Baca berita dengan sedikit iklan, klik di sini
Baca berita dengan sedikit iklan, klik di sini
Canberra saat ini sedang menyelidiki apakah perjanjian antara universitas-universitas Australia dan 14 Confucius Institutes mereka telah melanggar undang-undang campur tangan anti-asing yang disahkan tahun lalu.
Sydney Morning Herald pekan lalu menerbitkan isi 11 kontrak Confucius Institutes yang menunjukkan beberapa universitas telah memberikan sekolah kendali penuh atas kualitas pengajaran.
Hubungan lembaga Queensland dengan Beijing berada di bawah pengawasan lebih lanjut ketika muncul bahwa mereka telah menunjuk Xu Jie, konsul jenderal Cina di Brisbane, sebagai profesor tamu bahasa dan budaya.
Confucius Institutes adalah sekolah yang didanai Beijing yang menyediakan pendidikan bahasa dan budaya tetapi menghindari topik-topik yang dianggap sensitif di Cina.[Doris Liu/SCMP]
Seorang juru bicara universitas mengatakan Xu telah ditunjuk hingga Desember 2021 sebagai asisten profesor, posisi yang tidak dibayar dan tidak mengajar. Penunjukan seperti itu adalah praktik umum, menurut juru bicara.
Drew Pavlou, 20 tahun, salah satu penyelenggara demonstrasi hari Rabu ini, mengatakan "Tujuan dari protes ini adalah untuk menunjukkan bahwa kami akan memprotes kebebasan berbicara, apa pun yang terjadi. Kami tidak akan pernah diintimidasi oleh kekerasan."
Pavlou terekam dalam video ketika megaphone-nya diambil oleh mahasiswa lain Rabu lalu di kampus universitas di Brisbane ketika ia meneriakkan slogan-slogan menentang Presiden Cina Xi Jinping.

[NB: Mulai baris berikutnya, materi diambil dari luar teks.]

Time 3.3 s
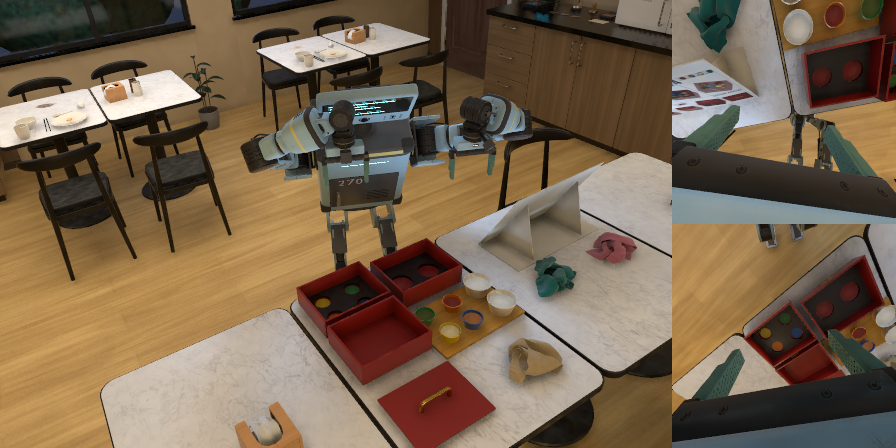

Dia berada di antara kelompok yang melakukan aksi duduk untuk mendukung protes yang sedang berlangsung di Hong Kong atas RUU Ekstradisi yang sekarang ditangguhkan, dan untuk mengutuk perlakuan Cina terhadap Uighur di wilayah Xinjiang. Perkelahian pecah antara demonstran pro Cina dan kelompok kontra.

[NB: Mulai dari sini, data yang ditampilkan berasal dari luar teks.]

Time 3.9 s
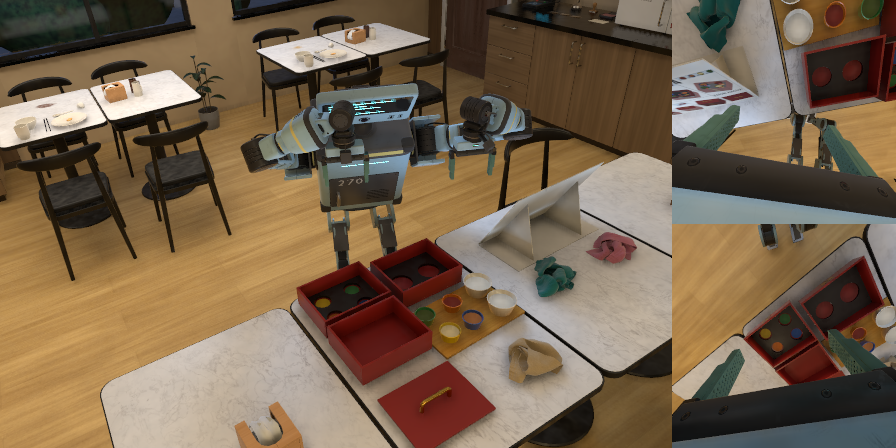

Seorang mahasiswa keuangan berusia 18 tahun bernama Zhu Minghui mengatakan kehadiran pengunjuk rasa non Cina sangat menjengkelkan bagi mahasiswa Cina dan ketegangan meningkat setelah dialog antara kedua belah pihak.
Konsulat Cina di Brisbane pada hari Kamis menyalahkan insiden itu pada sekelompok kecil orang dengan motif tersembunyi yang melakukan kegiatan anti-Cina. Konsulat akan memperhatikan masalah ini dan secara tegas melindungi hak-hak dan kepentingan yang sah dari para mahasiswa Cina.
Sekitar 9.000 mahasiswa Cina daratan terdaftar di universitas Australia, yang merupakan sepertiga dari populasi siswa internasionalnya. Kelompok siswa asing terbesar kedua dan ketiga masing-masing berasal dari Singapura dan Malaysia.
Pada Sabtu, Menteri Luar Negeri Australia Marise Payne mengatakan pemerintah akan sangat prihatin jika ada misi diplomatik asing yang bertindak dengan cara merusak kebebasan berbicara atau protes damai.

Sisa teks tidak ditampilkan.